Munroe Bergdorf: NSPCC explains transgender activist decision


Munroe BergdorfImage copyright
NSPCC/Getty Images

The NSPCC has said it cut ties with transgender activist Munroe Bergdorf because of Twitter statements she made which breached its safeguarding rules.

The children’s charity had appointed Ms Bergdorf as Childline’s “first LGBT+ campaigner” – but days after the announcement she was dropped.

Ms Bergdorf accused the NSPCC of giving in to pressure from transphobes.

But the charity said its decision was unrelated to her being transgender and it was an ally of the trans community.

However the NSPCC apologised for the way it ended the relationship with Ms Bergdorf, saying it “shouldn’t have cut ties in the way we did”.

“We should have been more thoughtful and caring about how we managed our relationship with her at the outset,” it added.

The charity said in a statement, released earlier this week, that it had tried to make direct contact with Ms Bergdorf before announcing it was removing her from the campaign, but was unable to do so and the announcement “should have been delayed”.

The statement came after more than 150 NSPCC staff wrote a letter in support for Ms Bergdorf to the charity’s bosses and trustees, saying they were “deeply disappointed” at how she had been treated.

‘She deserved better’

In the statement, charity chief executive Peter Wanless said: “We have let Munroe down in not supporting her through a process with us and in ending the relationship abruptly.

“It was our decision not hers and she deserved better from us.”

On the reason why Ms Bergdorf was dropped, Mr Wanless said: “The board decided an ongoing relationship with Munroe was inappropriate because of her statements on the public record, which we felt would mean that she was in breach of our own risk assessments and undermine what we are here to do.”

The statements – which it said were specific to safeguarding and equality – are understood to have been made on Twitter, when Ms Bergdorf had previously messaged young people directly offering them to contact to her for support.

Mr Wanless said it was a “lack of process that our organisation used when deciding to work with Munroe” which led to the decision to drop her.

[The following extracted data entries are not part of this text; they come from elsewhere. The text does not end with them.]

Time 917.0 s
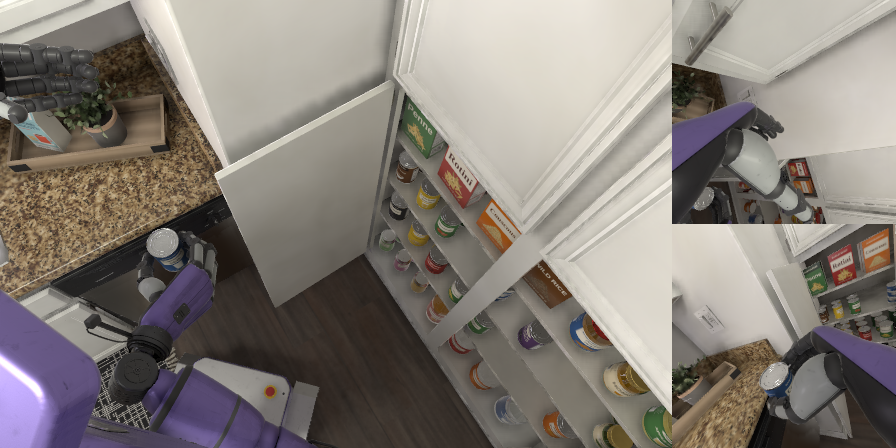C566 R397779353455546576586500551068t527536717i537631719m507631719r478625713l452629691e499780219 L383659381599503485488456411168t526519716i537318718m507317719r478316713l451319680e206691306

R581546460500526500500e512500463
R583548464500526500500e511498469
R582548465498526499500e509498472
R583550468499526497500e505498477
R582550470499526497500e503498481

Ms Bergdorf is seen as a leading figure within the LGBT+ community and transgender activism, but outside of these communities she has continually divided opinion, at times being forced to step down from opportunities following a social media backlash.

In 2017 she was sacked from her role as a model for cosmetics company L’Oreal, following claims she wrote that “all white people” are racist in a Facebook post.

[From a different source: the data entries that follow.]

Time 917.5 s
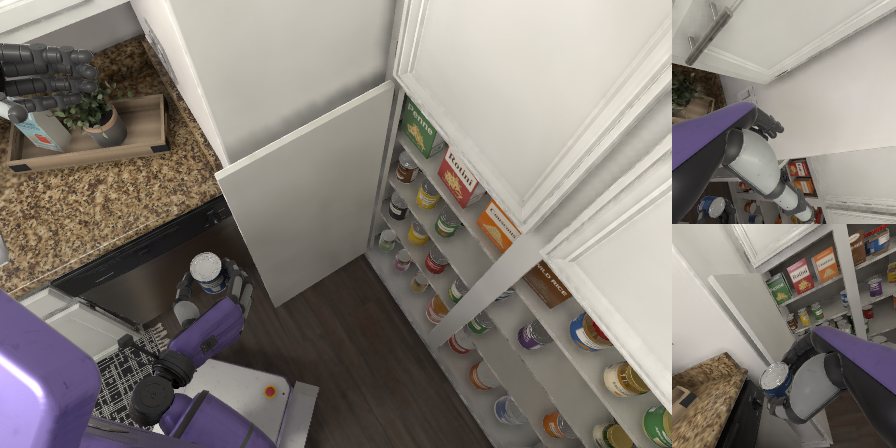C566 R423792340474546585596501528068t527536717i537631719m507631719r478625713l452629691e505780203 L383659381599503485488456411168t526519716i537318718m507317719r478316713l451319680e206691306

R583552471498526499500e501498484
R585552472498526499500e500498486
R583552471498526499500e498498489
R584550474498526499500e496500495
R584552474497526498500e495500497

Ms Bergdorf later said her comments had been taken out of context but said that she stood by her view that “all white people benefit from racism, with white privilege”.

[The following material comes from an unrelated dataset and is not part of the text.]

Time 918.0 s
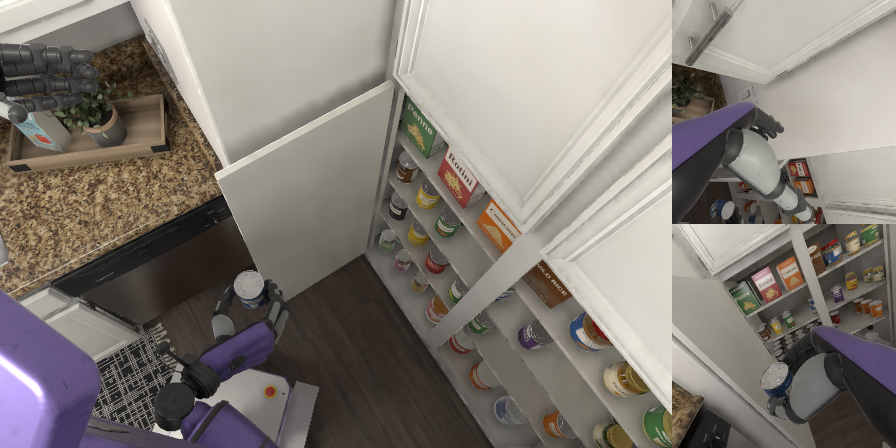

The NSPCC said it decided to run the LGBTQ+ Childline campaign after figures show it handled more than 6,000 contacts from children with concerns about their sexuality or gender in the last year.

“We wanted to show our commitment and relevance as a trusted source of support for children and young people with these concerns by running a three-month campaign,” the charity said.

When she was announced as a campaigner, Ms Bergdorf had said she was “excited to have the opportunity to let more kids know that they are not alone in how they feel”.

But after Ms Bergdorf’s appointment was announced, a number of negative tweets followed.

After being dropped, Ms Bergdorf said she was “unbelievably sad”, and her spokesperson accused the charity of “bowing down to pressure from a transphobic lobby running a hate campaign”.